Indeed, analysts predict a lengthy timeline. Research by Moody’s Investors Service, for instance, concluded that implementing post-quantum cryptography across all affected devices “will be long and costly,” potentially on the order of 10 to 15 years due to operational hurdles. U.S. officials have similarly estimated that widespread adoption of new quantum-resistant cryptographic standards could take well over a decade. Such projections dwarf the ACSC’s diagram that suggests wrapping up the transition by 2030. Large enterprises – especially those with complex, global IT estates – typically need significant time to inventory their cryptographic usage, remediate or replace systems, and manage the risks of such a profound change. It’s telling that the Moody’s report likened the PQC migration to the Y2K remediation effort in scope. Like Y2K, this transition will require concerted effort and investment over years to retrofit and secure countless systems.

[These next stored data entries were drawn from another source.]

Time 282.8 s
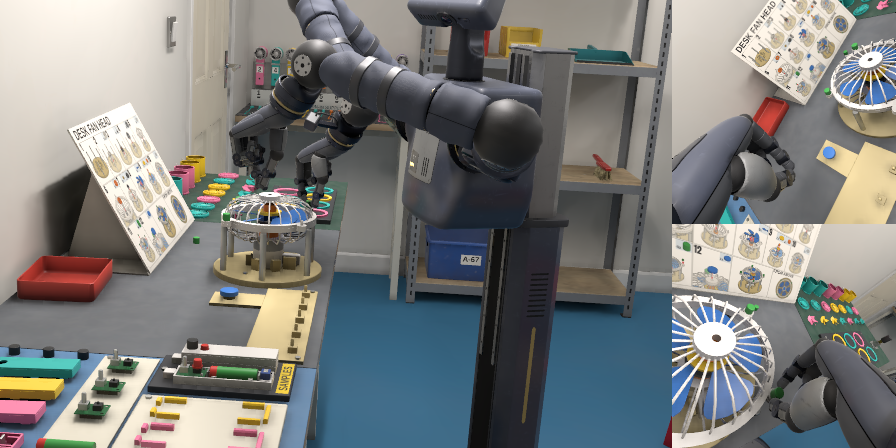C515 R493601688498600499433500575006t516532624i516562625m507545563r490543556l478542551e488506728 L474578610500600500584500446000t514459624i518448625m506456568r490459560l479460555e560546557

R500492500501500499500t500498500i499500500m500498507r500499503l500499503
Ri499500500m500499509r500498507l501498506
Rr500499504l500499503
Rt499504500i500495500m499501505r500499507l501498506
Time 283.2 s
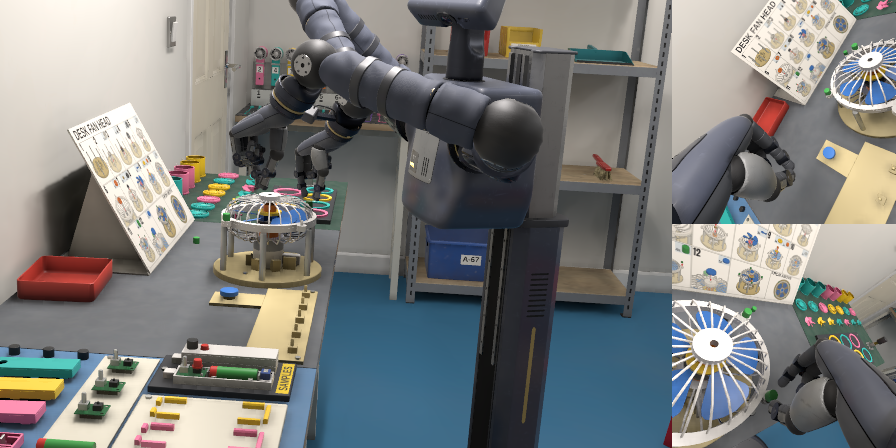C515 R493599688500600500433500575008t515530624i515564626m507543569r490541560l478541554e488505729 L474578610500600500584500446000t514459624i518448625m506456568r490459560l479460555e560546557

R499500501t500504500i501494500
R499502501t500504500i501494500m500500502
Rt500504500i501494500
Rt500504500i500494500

To be fair, the ACSC guidance acknowledges that its 2030 target includes contingencies and that organizations should account for internal delays or obstacles. The intent is likely to set a bold but clear goal to galvanize action, rather than a hard-and-fast rule for every situation. For many organizations, 2030 may serve as an aspirational deadline to motivate progress. However, treating 2030 as a one-size-fits-all “finish line” could be risky. Enterprises that discover they cannot replace all cryptographic components in time should not despair or give up – instead, they should prioritize wisely (as ACSC advises) and tackle the most sensitive or hard-to-fix areas first. Critical data with long-term confidentiality needs and systems that will take the longest to upgrade (due to their complexity or vendor dependencies) should be at the front of the queue. Less critical or easily upgradable systems can follow. This phased approach ensures that even if the full transition extends beyond 2030, the highest risks are addressed early, and the organization’s most valuable assets remain protected.
In summary, Australia’s ACSC deserves credit for elevating post-quantum cryptography on the national agenda and providing practical guidance to get started. Their message aligns with global expert opinion: don’t wait for the quantum threat to become imminent; begin your preparations now. At the same time, it’s important to approach the timeline with realism. Two years is unlikely to be sufficient for large enterprises to complete a PQC overhaul, so leaders should plan for a longer journey. By setting interim goals (like ACSC’s 2026 and 2028 milestones) and securing executive support, organizations can make steady progress toward quantum resilience. The key is to start the transition early, plan thoroughly, and be prepared to adapt as technology and threats evolve.